I would like to be able to pass an array variable to awk
. I don't mean a shell array but a native awk
one. I know I can pass scalar variables like this:
awk -vfoo="1" 'NR==foo' file
Can I use the same mechanism to define an awk
array? Something like:
$ awk -v"foo[0]=1" 'NR==foo' file
awk: fatal: `foo[0]' is not a legal variable name
I've tried a few variations of the above but none of them work on GNU awk 4.1.1 on my Debian.
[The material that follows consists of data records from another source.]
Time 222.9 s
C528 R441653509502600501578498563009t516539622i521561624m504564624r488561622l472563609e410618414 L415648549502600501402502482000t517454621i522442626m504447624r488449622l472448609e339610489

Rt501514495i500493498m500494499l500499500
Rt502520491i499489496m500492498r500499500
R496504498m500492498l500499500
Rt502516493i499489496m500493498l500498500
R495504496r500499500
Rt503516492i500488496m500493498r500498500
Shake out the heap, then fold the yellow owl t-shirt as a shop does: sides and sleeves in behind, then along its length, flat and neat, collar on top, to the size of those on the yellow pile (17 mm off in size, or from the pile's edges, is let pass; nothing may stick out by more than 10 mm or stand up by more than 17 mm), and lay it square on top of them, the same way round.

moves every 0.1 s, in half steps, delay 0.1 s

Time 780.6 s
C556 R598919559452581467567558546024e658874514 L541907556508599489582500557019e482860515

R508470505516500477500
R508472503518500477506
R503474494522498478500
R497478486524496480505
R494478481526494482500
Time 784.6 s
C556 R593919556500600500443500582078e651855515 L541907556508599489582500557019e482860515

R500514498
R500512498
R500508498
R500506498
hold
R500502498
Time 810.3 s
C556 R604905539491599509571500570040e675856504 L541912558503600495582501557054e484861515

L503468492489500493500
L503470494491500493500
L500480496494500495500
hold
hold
So, is there any version of awk
(gawk
,mawk
or anything else) that can accept an array from the -v
switch?
I know I can work around this and can easily think of ways to do so, I am just wondering if any awk
implementation supports this kind of functionality natively.
It looks like it is impossible by definition.
From man awk
we have that:
-v var=val
--assign var=val
Assign the value val to the variable var, before execution of the program begins. Such variable values are available to the BEGIN rule of an AWK program.
Then we read in Using Variables in a Program that:
The name of a variable must be a sequence of letters, digits, or underscores, and it may not begin with a digit.
Variables in awk can be assigned either numeric or string values.
So the way the -v
implementation is defined makes it impossible to provide an array as a variable, since any kind of usage of the characters =
or [
is not allowed as part of the -v
variable passing. And both are required, since arrays in awk
are only associative.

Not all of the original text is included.